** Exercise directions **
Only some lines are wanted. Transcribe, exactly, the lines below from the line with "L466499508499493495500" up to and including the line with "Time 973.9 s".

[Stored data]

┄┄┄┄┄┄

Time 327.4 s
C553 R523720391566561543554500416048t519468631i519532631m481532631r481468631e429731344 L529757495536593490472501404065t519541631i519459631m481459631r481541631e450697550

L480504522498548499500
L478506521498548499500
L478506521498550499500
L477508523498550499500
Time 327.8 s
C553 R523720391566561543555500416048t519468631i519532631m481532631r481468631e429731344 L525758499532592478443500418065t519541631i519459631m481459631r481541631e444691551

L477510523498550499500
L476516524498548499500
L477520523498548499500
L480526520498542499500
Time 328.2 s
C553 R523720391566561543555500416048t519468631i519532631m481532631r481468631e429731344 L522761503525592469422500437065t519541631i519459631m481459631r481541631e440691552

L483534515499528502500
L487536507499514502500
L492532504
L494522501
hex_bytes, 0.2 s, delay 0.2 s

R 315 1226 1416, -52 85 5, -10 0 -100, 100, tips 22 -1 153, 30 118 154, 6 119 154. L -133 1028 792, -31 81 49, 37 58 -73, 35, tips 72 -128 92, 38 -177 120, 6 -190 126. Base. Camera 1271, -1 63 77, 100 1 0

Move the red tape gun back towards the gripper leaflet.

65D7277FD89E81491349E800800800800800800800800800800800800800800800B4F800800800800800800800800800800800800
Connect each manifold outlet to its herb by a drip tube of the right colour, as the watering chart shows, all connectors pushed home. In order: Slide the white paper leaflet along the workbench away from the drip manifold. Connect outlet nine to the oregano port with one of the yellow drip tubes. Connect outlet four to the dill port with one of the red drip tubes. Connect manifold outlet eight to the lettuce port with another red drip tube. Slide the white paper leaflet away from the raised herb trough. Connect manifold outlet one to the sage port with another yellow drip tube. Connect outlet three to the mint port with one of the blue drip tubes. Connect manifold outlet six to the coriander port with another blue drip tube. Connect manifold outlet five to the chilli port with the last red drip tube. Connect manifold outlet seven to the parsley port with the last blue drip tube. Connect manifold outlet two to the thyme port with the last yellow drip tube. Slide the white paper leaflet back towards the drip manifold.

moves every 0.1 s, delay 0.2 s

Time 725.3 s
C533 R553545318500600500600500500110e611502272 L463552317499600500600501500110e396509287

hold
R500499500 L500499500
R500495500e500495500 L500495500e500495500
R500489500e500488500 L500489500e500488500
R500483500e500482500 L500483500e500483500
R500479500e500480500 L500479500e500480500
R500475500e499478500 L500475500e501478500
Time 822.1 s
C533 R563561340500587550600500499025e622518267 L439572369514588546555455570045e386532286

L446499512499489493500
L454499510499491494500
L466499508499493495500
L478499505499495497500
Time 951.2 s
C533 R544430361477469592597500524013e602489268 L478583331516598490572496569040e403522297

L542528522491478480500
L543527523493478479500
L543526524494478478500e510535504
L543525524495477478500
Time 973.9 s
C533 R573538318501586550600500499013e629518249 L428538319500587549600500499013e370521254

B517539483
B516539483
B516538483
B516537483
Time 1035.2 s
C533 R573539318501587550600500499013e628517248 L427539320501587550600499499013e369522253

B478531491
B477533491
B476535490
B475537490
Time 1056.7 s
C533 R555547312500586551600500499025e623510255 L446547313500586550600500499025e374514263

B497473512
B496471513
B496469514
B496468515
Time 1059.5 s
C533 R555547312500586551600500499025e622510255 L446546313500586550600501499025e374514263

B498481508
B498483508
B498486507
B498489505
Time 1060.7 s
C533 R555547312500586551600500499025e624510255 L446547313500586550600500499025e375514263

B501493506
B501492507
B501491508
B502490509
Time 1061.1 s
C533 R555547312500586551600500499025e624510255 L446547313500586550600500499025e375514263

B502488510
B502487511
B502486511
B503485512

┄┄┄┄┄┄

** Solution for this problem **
L466499508499493495500
L478499505499495497500
Time 951.2 s
C533 R544430361477469592597500524013e602489268 L478583331516598490572496569040e403522297

L542528522491478480500
L543527523493478479500
L543526524494478478500e510535504
L543525524495477478500
Time 973.9 s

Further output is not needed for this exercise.